John Peck advised in 1837:

The leader should not choose a tune which requires the repetition of some of the words, unless he wish to give emphasis to these particular words. On no account should he set a tune to words which would be broken and mutilated by the repetitions of the music; and to guard against this evil, before fixing on a tune in which the lines, or parts of them, are repeated, he should carefully look through all of the verses. Devotional feeling has been greatly hindered, and sacred music has frequently been rendered ridiculous, by carelessness in this respect.
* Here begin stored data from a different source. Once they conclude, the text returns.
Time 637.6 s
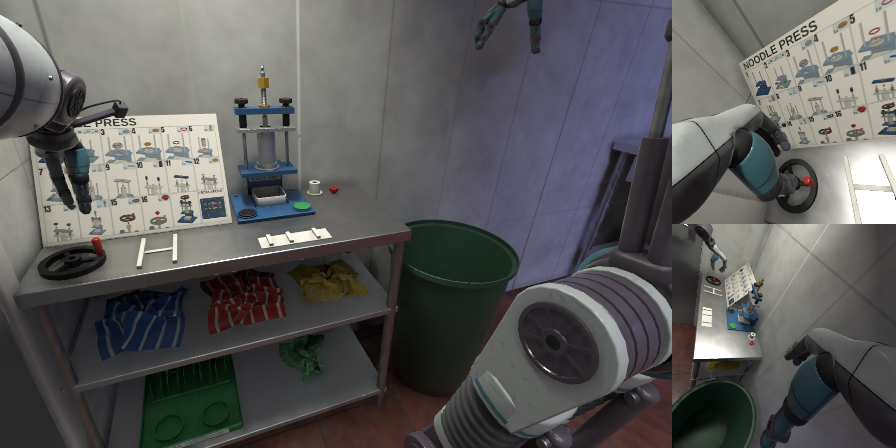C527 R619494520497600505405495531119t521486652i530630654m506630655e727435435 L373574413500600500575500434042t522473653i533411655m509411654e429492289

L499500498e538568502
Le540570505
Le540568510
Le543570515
Many compilations include similar advice. One reason why church musicians may not always have found this instruction easy to follow may be gleaned from the following, written by G. Gay in 1827:

A knowledge of metre is not a sufficient guide to the choice of tune. I knew a clerk who made it a rule of holding up a certain number of fingers, as a private guide to the choir at the opposite end of the chapel... Having a large selection of tunes to each metre numbered alike in all our books, which long experience has taught me to provide, I am generally happy with the device, and the number is quickly communicated through the whole orchestra with exceedingly little bustle ... I find this method to be nearly as good as if the hymns were sent to me before the service... Things of this kind should be done as quickly as possible; for no place is looked to more than the singing gallery; even the pulpit is scarcely expected to be more holy ... Those who are enemies to choirs, can magnify motes in the gallery, while beams in any other place be unobserved; let our choristers be circumspect, that they may no longer be thought unworthy to manage their own work.